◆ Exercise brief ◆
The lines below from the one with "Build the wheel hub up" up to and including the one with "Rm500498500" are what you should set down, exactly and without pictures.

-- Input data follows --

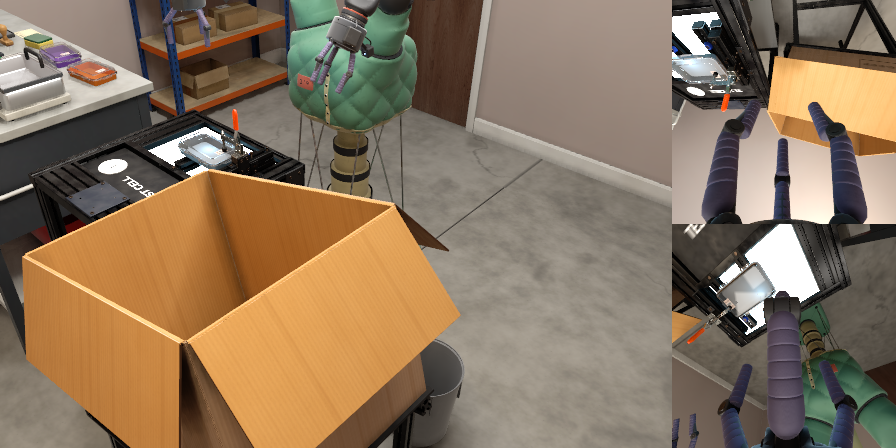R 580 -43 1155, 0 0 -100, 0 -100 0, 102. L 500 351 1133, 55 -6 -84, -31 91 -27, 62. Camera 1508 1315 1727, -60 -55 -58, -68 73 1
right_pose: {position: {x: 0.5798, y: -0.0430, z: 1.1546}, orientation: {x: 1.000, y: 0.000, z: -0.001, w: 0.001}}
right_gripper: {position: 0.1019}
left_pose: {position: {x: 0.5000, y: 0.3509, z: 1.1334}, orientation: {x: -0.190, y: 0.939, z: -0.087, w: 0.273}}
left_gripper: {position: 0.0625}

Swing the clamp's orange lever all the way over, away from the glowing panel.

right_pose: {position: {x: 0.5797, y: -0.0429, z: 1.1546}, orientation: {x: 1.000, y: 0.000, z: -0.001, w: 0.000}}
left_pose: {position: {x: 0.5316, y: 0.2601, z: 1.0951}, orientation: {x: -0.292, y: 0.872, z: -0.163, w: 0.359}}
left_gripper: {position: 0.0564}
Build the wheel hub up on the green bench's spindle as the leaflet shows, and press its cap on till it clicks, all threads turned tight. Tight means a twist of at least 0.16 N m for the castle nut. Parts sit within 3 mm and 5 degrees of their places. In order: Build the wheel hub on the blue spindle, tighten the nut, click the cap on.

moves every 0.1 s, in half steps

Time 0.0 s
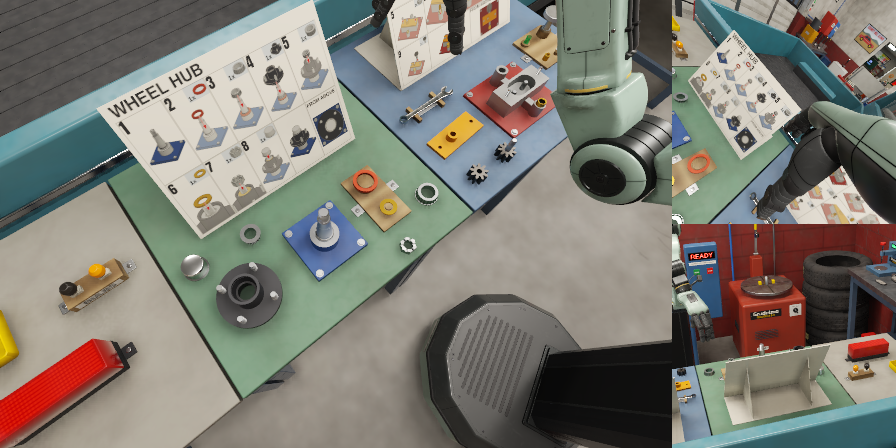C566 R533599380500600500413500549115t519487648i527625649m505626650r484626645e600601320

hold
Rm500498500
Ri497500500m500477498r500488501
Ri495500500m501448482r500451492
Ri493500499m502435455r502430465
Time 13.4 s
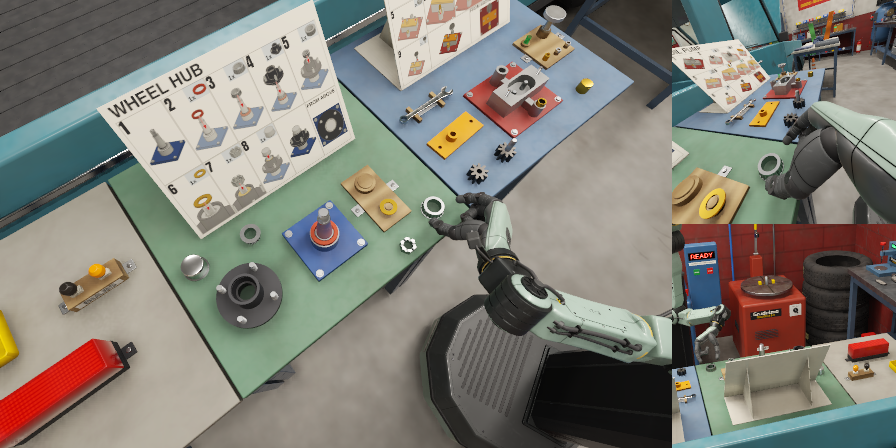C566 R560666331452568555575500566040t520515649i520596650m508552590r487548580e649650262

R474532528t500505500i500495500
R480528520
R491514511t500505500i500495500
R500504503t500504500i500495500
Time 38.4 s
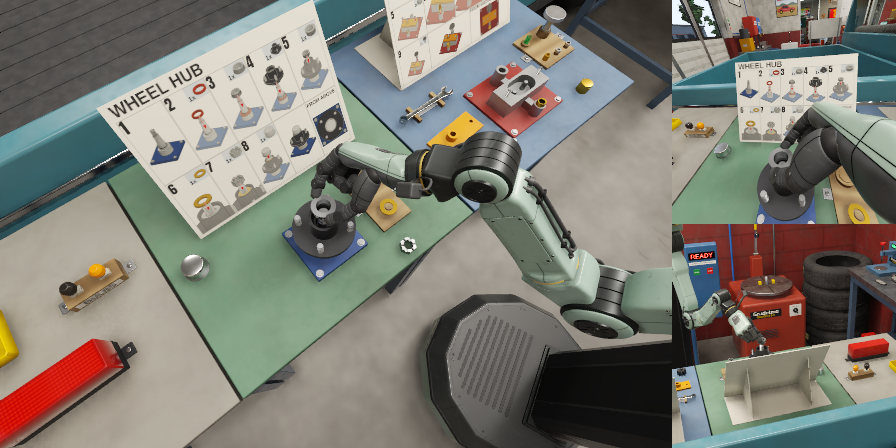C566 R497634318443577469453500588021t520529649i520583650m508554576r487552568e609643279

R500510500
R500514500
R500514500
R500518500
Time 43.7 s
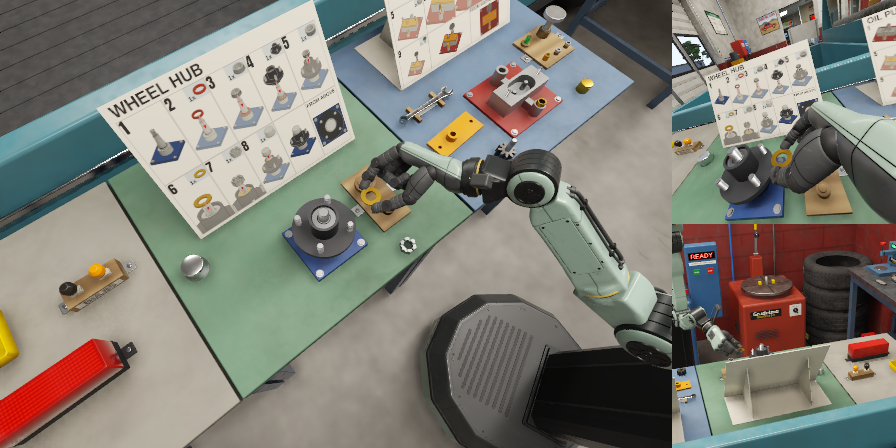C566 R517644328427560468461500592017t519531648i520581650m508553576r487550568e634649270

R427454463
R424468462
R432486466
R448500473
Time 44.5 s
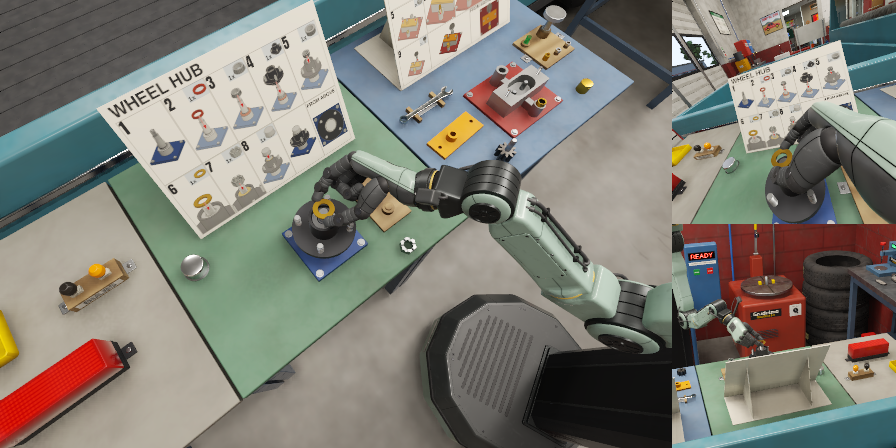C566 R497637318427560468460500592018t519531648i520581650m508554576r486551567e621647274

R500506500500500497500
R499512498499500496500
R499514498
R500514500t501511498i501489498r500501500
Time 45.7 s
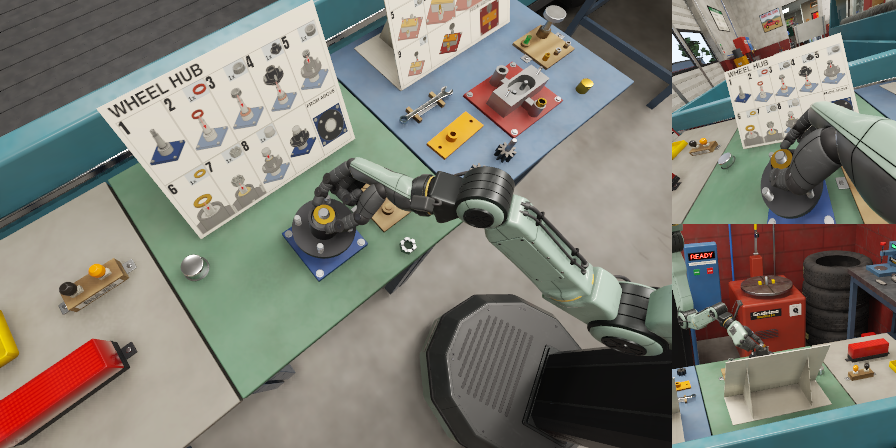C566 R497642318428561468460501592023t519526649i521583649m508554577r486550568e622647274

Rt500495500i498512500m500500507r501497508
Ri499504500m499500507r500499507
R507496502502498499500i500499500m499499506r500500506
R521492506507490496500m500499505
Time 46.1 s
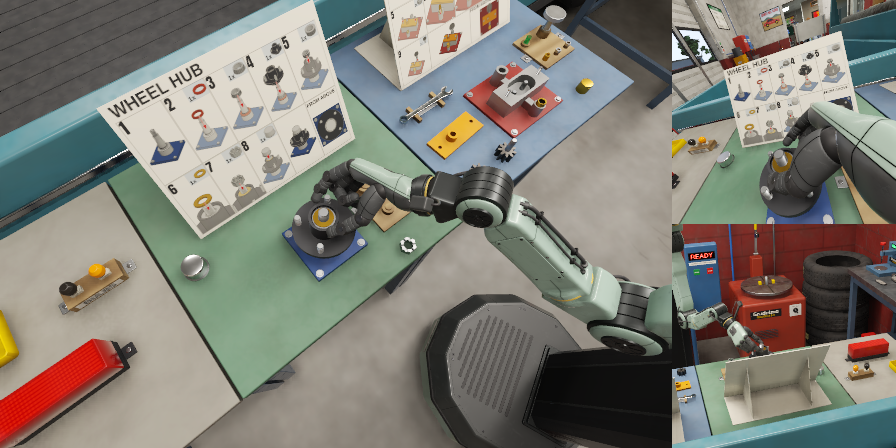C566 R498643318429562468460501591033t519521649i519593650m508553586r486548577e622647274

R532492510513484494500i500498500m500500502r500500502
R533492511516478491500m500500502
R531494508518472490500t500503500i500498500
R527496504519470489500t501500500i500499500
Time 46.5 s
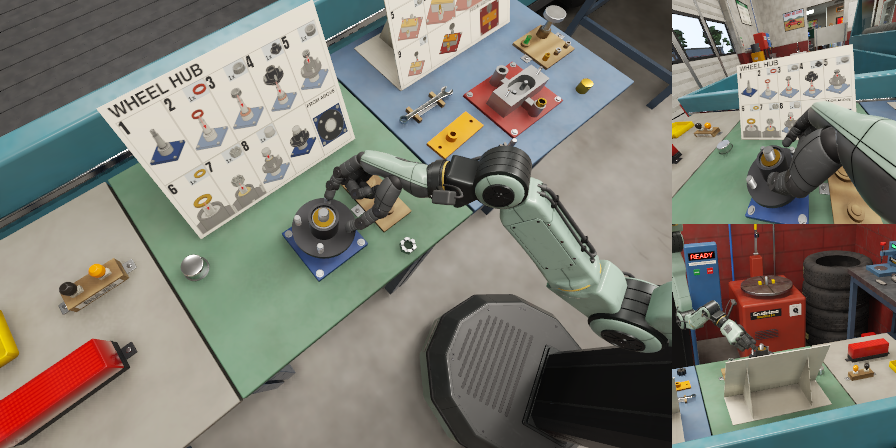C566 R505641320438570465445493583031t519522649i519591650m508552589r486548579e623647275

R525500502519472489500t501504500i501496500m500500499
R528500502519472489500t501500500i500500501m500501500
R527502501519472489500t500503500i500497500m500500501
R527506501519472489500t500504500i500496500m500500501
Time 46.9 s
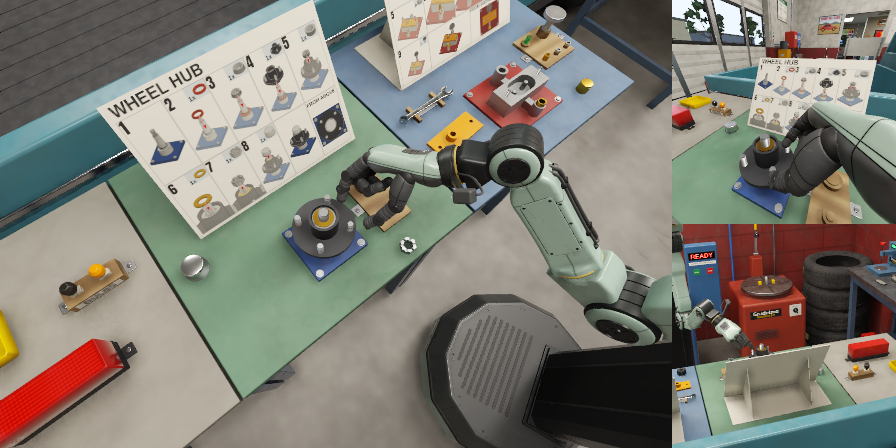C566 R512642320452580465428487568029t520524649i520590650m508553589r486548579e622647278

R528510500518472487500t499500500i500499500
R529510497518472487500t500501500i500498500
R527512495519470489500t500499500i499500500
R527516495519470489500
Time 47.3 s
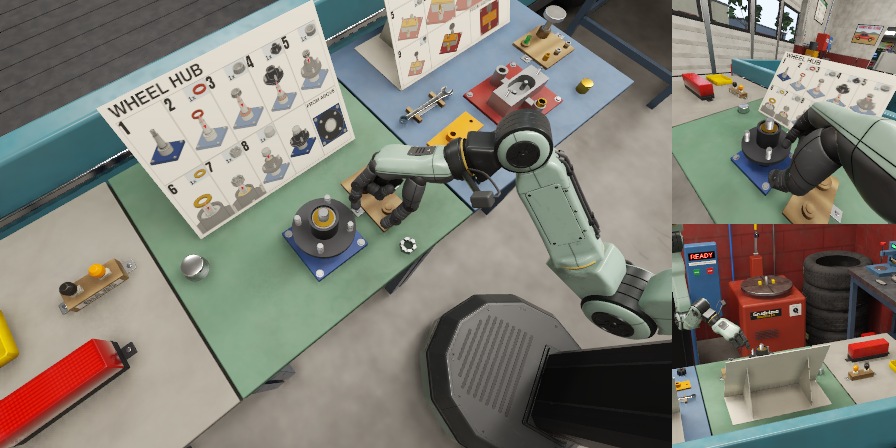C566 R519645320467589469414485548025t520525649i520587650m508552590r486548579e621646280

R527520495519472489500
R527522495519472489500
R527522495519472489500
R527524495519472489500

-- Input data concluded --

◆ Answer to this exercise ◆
Build the wheel hub up on the green bench's spindle as the leaflet shows, and press its cap on till it clicks, all threads turned tight. Tight means a twist of at least 0.16 N m for the castle nut. Parts sit within 3 mm and 5 degrees of their places. In order: Build the wheel hub on the blue spindle, tighten the nut, click the cap on.

moves every 0.1 s, in half steps

Time 0.0 s
C566 R533599380500600500413500549115t519487648i527625649m505626650r484626645e600601320

hold
Rm500498500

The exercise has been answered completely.